Capital region counties could be on the hook
By Zachary Matson
The state agency that controls Conklingville Dam and a private company that produces hydropower at the site are far apart as they negotiate a new reservoir operating agreement for Great Sacandaga Lake.
The Hudson River-Black River Regulating District owns and operates the main dam structure and dictates reservoir levels, while a power station owned by Erie Boulevard Hydropower and Brookfield Renewables generates electricity from the water that flows out of the state’s largest impoundment.
The current reservoir operating agreement – first adopted in 2003 and amended in 2006, 2021 and this year – expires Dec. 31.The outcome of negotiations over a replacement could have far-reaching impact and threaten planned reductions in payments assessed on counties that benefit from the dam’s operation.
The regulating district this year commissioned an appraisal that valued access to the water created by the dam at $2.5 million annually.
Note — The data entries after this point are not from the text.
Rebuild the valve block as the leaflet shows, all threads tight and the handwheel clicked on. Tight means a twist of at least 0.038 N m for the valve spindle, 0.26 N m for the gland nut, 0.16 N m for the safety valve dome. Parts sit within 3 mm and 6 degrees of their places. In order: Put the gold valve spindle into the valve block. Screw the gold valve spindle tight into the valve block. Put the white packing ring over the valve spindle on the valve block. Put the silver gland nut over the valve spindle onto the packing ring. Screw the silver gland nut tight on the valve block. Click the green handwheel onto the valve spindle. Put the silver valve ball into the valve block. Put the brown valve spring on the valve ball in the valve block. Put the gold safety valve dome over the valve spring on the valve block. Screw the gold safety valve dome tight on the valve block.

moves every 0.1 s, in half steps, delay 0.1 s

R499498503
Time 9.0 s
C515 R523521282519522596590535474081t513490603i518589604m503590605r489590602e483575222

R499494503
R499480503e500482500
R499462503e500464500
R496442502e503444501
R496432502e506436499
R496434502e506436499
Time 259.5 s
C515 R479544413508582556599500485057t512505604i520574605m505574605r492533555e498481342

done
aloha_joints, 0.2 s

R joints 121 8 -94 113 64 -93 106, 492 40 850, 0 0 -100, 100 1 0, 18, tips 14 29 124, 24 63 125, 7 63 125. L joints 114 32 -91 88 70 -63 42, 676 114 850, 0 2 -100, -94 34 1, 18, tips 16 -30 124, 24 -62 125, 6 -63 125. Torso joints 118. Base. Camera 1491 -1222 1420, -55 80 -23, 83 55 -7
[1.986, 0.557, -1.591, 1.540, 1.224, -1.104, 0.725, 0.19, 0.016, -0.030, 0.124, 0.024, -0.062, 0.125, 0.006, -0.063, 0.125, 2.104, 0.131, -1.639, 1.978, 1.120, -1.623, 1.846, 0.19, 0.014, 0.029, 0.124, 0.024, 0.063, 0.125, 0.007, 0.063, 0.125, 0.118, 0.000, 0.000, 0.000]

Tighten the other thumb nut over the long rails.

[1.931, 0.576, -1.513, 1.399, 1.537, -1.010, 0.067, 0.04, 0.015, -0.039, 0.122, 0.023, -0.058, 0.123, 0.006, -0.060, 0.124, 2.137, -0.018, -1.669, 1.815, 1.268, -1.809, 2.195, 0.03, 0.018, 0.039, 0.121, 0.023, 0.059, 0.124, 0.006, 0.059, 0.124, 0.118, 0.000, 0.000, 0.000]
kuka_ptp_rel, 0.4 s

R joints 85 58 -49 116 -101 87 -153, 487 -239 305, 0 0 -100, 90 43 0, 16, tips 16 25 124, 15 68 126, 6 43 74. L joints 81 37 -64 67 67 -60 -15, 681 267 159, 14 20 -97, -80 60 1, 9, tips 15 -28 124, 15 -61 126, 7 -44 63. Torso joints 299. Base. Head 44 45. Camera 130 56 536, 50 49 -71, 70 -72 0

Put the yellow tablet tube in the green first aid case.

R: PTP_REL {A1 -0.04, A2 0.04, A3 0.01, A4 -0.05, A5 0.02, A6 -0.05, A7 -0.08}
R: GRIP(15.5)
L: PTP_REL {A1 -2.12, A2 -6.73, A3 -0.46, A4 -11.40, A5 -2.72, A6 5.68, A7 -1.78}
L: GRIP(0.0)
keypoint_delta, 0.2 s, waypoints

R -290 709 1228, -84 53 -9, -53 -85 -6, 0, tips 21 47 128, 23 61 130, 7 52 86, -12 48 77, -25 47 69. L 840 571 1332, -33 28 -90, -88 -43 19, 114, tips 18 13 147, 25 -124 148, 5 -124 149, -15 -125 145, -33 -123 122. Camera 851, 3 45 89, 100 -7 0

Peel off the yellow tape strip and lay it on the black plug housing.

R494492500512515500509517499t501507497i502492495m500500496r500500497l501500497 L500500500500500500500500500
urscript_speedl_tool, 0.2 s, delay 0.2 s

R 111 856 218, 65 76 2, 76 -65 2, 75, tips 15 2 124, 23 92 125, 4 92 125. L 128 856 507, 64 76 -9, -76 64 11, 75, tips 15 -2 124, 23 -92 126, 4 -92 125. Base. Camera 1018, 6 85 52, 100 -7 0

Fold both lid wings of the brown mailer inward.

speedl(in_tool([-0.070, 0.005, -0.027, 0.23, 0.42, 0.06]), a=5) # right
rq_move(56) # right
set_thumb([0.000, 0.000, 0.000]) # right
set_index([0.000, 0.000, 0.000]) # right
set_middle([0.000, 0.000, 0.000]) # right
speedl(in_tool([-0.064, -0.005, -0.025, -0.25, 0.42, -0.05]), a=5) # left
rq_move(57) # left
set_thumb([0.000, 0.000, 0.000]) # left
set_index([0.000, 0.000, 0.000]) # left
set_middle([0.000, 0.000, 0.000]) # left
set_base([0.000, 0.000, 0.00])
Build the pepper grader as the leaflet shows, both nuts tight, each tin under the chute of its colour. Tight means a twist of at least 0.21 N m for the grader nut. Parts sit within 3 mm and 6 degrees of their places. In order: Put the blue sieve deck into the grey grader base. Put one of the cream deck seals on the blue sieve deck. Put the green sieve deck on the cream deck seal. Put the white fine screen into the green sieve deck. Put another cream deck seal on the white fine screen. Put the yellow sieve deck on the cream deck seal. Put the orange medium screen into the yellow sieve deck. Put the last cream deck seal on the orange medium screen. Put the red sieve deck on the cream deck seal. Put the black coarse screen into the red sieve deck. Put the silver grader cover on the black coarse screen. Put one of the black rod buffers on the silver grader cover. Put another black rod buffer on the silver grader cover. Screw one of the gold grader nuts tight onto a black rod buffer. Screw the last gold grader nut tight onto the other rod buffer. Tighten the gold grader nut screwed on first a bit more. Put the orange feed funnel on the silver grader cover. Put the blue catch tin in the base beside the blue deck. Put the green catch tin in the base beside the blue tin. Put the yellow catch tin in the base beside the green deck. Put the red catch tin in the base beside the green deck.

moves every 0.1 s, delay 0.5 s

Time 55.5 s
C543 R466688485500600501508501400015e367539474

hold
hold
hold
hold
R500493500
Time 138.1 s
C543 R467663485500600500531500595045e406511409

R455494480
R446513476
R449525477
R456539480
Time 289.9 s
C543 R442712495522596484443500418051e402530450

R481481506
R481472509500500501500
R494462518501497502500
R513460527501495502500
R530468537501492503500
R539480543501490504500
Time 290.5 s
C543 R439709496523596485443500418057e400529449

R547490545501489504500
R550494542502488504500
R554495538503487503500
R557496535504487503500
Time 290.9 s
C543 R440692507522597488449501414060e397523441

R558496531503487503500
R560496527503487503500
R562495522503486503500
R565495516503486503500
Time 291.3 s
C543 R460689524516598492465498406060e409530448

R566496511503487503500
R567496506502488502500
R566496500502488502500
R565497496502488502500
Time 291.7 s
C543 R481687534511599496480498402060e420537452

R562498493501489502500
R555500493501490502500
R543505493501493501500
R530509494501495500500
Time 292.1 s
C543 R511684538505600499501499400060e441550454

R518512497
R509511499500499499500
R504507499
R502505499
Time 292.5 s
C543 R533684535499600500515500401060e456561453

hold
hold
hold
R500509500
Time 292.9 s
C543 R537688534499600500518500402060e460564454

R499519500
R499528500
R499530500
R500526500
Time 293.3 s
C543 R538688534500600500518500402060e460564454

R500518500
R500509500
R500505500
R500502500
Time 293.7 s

But Erie, a subsidiary of Canada-based Brookfield Renewables, seeks to pay only to time water releases through its powerhouse, offering about $77,000 per year, according to the regulating district.
Erie, which operates a litany of hydropower facilities around the Adirondacks, pays for access to 56 feet of water produced because of the Conklingville dam. Erie is currently paying nearly $1.5 million in annual water fees under the operating agreement, according to the regulating district. Its E.J. West powerhouse has the capacity to produce 22 MW of energy at the site.
Mark Luciano, Brookfield Renewable’s stakeholder relations manager for New York, said in an email he would not comment on the negotiations.
Callaghan argued the value of accessing the impoundment’s water power has increased since the current agreement and Erie should increase its payments to the district. District officials have also suggested that if Erie prevails in negotiations and significantly reduces its payments, the district’s finances would be imperiled.
The district had long relied on downstream hydropower producers to fund its operations through separate beneficiary assessments, but those payments in 2008 were rejected in federal court on the grounds any such bills must be approved by the Federal Energy Regulatory Commission (FERC). The district shifted the budget burden downstream to Albany, Rensselaer, Saratoga, Washington and Warren counties. Last year’s state budget, though, called for easing the counties’ burden by moving certain local tax payments around Great Sacandaga from the district to the state.
“If we lose the significant revenue annually from operation of the E.J. West plant, the relief counties are expecting will be decreased significantly,” Callaghan said.
The underlying reservoir operating agreement requires the regulating district to operate the dam to “maximize hydroelectric energy generation and revenue by the Erie” powerhouse, as well as to serve its statutory role in regulating water flows on the Sacandaga and Hudson Rivers to reduce flood risk to downstream communities. The agreement outlines a water fee paying to maintain the dam that produces the water to generate electricity at Erie’s powerhouse.
Both Erie and HRBRRD hold FERC licenses to operate the site to produce energy, which expire around 2040.
Stillwater talks continue
The regulating district also faces a Dec. 31 contract deadline at the Stillwater Reservoir in the western Adirondacks.
Stillwater Associates operates a powerhouse at that dam under a contract that requires the regulating district to purchase the powerhouse if the two parties cannot agree on an extension of monthly payments.
Callaghan said he expects the district will have to purchase the facility, and the two parties are working with appraisers to determine the value of the powerhouse. The district lacks the authority to generate power, so if it does end up owning the Stillwater powerhouse it would then solicit a new hydroproducer to operate the facility.